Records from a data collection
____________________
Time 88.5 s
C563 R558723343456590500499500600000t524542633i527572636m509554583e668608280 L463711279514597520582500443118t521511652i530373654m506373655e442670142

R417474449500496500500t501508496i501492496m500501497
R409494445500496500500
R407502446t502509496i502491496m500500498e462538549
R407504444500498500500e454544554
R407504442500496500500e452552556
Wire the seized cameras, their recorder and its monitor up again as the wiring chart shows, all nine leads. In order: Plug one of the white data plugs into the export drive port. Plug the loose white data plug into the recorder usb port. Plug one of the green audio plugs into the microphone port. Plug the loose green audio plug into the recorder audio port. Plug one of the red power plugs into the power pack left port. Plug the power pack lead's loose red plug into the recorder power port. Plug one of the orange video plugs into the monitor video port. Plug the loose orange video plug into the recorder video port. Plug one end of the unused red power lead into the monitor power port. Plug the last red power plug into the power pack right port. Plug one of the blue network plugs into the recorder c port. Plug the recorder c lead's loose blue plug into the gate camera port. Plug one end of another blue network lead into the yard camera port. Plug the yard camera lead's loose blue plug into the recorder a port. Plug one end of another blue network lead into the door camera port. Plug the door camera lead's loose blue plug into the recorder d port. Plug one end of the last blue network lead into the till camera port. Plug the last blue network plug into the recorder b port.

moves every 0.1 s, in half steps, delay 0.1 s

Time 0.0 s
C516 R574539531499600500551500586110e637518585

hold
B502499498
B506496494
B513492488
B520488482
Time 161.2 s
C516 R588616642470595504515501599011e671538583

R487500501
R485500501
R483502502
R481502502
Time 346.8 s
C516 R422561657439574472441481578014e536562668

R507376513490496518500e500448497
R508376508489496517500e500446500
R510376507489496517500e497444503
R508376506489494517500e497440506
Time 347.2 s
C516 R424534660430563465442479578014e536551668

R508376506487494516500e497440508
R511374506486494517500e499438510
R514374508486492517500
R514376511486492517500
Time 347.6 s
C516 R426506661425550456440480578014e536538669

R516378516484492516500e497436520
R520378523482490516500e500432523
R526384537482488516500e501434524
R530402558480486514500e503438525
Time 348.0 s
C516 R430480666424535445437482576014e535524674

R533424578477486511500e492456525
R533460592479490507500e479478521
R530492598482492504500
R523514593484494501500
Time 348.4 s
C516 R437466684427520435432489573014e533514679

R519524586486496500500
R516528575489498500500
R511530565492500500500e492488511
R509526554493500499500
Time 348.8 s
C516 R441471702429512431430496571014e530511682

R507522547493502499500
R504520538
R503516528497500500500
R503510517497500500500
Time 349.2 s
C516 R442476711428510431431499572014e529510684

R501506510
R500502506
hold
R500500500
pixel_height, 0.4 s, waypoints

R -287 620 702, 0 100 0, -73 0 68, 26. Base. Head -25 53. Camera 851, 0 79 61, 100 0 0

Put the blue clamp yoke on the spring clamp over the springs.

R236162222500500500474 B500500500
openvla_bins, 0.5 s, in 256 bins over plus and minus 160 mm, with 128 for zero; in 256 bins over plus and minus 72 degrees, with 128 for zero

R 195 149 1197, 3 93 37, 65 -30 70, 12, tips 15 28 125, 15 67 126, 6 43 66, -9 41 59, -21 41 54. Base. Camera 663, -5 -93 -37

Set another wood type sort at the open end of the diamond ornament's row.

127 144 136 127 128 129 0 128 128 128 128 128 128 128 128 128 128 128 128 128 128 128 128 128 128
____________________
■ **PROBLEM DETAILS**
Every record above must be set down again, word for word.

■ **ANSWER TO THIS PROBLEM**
Time 88.5 s
C563 R558723343456590500499500600000t524542633i527572636m509554583e668608280 L463711279514597520582500443118t521511652i530373654m506373655e442670142

R417474449500496500500t501508496i501492496m500501497
R409494445500496500500
R407502446t502509496i502491496m500500498e462538549
R407504444500498500500e454544554
R407504442500496500500e452552556
Wire the seized cameras, their recorder and its monitor up again as the wiring chart shows, all nine leads. In order: Plug one of the white data plugs into the export drive port. Plug the loose white data plug into the recorder usb port. Plug one of the green audio plugs into the microphone port. Plug the loose green audio plug into the recorder audio port. Plug one of the red power plugs into the power pack left port. Plug the power pack lead's loose red plug into the recorder power port. Plug one of the orange video plugs into the monitor video port. Plug the loose orange video plug into the recorder video port. Plug one end of the unused red power lead into the monitor power port. Plug the last red power plug into the power pack right port. Plug one of the blue network plugs into the recorder c port. Plug the recorder c lead's loose blue plug into the gate camera port. Plug one end of another blue network lead into the yard camera port. Plug the yard camera lead's loose blue plug into the recorder a port. Plug one end of another blue network lead into the door camera port. Plug the door camera lead's loose blue plug into the recorder d port. Plug one end of the last blue network lead into the till camera port. Plug the last blue network plug into the recorder b port.

moves every 0.1 s, in half steps, delay 0.1 s

Time 0.0 s
C516 R574539531499600500551500586110e637518585

hold
B502499498
B506496494
B513492488
B520488482
Time 161.2 s
C516 R588616642470595504515501599011e671538583

R487500501
R485500501
R483502502
R481502502
Time 346.8 s
C516 R422561657439574472441481578014e536562668

R507376513490496518500e500448497
R508376508489496517500e500446500
R510376507489496517500e497444503
R508376506489494517500e497440506
Time 347.2 s
C516 R424534660430563465442479578014e536551668

R508376506487494516500e497440508
R511374506486494517500e499438510
R514374508486492517500
R514376511486492517500
Time 347.6 s
C516 R426506661425550456440480578014e536538669

R516378516484492516500e497436520
R520378523482490516500e500432523
R526384537482488516500e501434524
R530402558480486514500e503438525
Time 348.0 s
C516 R430480666424535445437482576014e535524674

R533424578477486511500e492456525
R533460592479490507500e479478521
R530492598482492504500
R523514593484494501500
Time 348.4 s
C516 R437466684427520435432489573014e533514679

R519524586486496500500
R516528575489498500500
R511530565492500500500e492488511
R509526554493500499500
Time 348.8 s
C516 R441471702429512431430496571014e530511682

R507522547493502499500
R504520538
R503516528497500500500
R503510517497500500500
Time 349.2 s
C516 R442476711428510431431499572014e529510684

R501506510
R500502506
hold
R500500500
pixel_height, 0.4 s, waypoints

R -287 620 702, 0 100 0, -73 0 68, 26. Base. Head -25 53. Camera 851, 0 79 61, 100 0 0

Put the blue clamp yoke on the spring clamp over the springs.

R236162222500500500474 B500500500
openvla_bins, 0.5 s, in 256 bins over plus and minus 160 mm, with 128 for zero; in 256 bins over plus and minus 72 degrees, with 128 for zero

R 195 149 1197, 3 93 37, 65 -30 70, 12, tips 15 28 125, 15 67 126, 6 43 66, -9 41 59, -21 41 54. Base. Camera 663, -5 -93 -37

Set another wood type sort at the open end of the diamond ornament's row.

127 144 136 127 128 129 0 128 128 128 128 128 128 128 128 128 128 128 128 128 128 128 128 128 128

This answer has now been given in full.